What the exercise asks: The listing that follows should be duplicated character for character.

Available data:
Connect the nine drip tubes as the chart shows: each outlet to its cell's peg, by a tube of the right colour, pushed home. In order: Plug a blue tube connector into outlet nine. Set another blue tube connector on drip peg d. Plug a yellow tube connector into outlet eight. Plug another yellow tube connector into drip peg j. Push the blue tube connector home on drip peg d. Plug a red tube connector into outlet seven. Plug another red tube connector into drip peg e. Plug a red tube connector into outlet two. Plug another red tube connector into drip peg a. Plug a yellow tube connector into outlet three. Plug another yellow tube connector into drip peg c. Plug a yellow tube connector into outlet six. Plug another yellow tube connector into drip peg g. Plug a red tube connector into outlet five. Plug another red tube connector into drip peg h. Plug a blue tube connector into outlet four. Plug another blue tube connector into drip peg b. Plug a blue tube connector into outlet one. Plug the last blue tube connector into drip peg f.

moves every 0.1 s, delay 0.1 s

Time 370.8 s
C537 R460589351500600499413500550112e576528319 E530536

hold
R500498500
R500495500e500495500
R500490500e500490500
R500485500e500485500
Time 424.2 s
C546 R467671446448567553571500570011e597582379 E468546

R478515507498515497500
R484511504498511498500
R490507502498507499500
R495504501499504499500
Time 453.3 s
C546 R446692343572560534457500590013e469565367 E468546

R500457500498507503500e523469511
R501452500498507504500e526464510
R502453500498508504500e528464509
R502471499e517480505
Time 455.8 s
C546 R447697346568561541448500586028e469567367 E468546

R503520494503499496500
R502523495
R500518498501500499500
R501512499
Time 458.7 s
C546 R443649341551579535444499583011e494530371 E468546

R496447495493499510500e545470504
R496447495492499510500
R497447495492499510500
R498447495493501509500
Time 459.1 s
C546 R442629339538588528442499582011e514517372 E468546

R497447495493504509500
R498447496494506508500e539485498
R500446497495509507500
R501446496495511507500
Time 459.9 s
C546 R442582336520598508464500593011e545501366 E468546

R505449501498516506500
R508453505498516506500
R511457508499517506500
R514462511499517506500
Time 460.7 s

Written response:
Connect the nine drip tubes as the chart shows: each outlet to its cell's peg, by a tube of the right colour, pushed home. In order: Plug a blue tube connector into outlet nine. Set another blue tube connector on drip peg d. Plug a yellow tube connector into outlet eight. Plug another yellow tube connector into drip peg j. Push the blue tube connector home on drip peg d. Plug a red tube connector into outlet seven. Plug another red tube connector into drip peg e. Plug a red tube connector into outlet two. Plug another red tube connector into drip peg a. Plug a yellow tube connector into outlet three. Plug another yellow tube connector into drip peg c. Plug a yellow tube connector into outlet six. Plug another yellow tube connector into drip peg g. Plug a red tube connector into outlet five. Plug another red tube connector into drip peg h. Plug a blue tube connector into outlet four. Plug another blue tube connector into drip peg b. Plug a blue tube connector into outlet one. Plug the last blue tube connector into drip peg f.

moves every 0.1 s, delay 0.1 s

Time 370.8 s
C537 R460589351500600499413500550112e576528319 E530536

hold
R500498500
R500495500e500495500
R500490500e500490500
R500485500e500485500
Time 424.2 s
C546 R467671446448567553571500570011e597582379 E468546

R478515507498515497500
R484511504498511498500
R490507502498507499500
R495504501499504499500
Time 453.3 s
C546 R446692343572560534457500590013e469565367 E468546

R500457500498507503500e523469511
R501452500498507504500e526464510
R502453500498508504500e528464509
R502471499e517480505
Time 455.8 s
C546 R447697346568561541448500586028e469567367 E468546

R503520494503499496500
R502523495
R500518498501500499500
R501512499
Time 458.7 s
C546 R443649341551579535444499583011e494530371 E468546

R496447495493499510500e545470504
R496447495492499510500
R497447495492499510500
R498447495493501509500
Time 459.1 s
C546 R442629339538588528442499582011e514517372 E468546

R497447495493504509500
R498447496494506508500e539485498
R500446497495509507500
R501446496495511507500
Time 459.9 s
C546 R442582336520598508464500593011e545501366 E468546

R505449501498516506500
R508453505498516506500
R511457508499517506500
R514462511499517506500
Time 460.7 s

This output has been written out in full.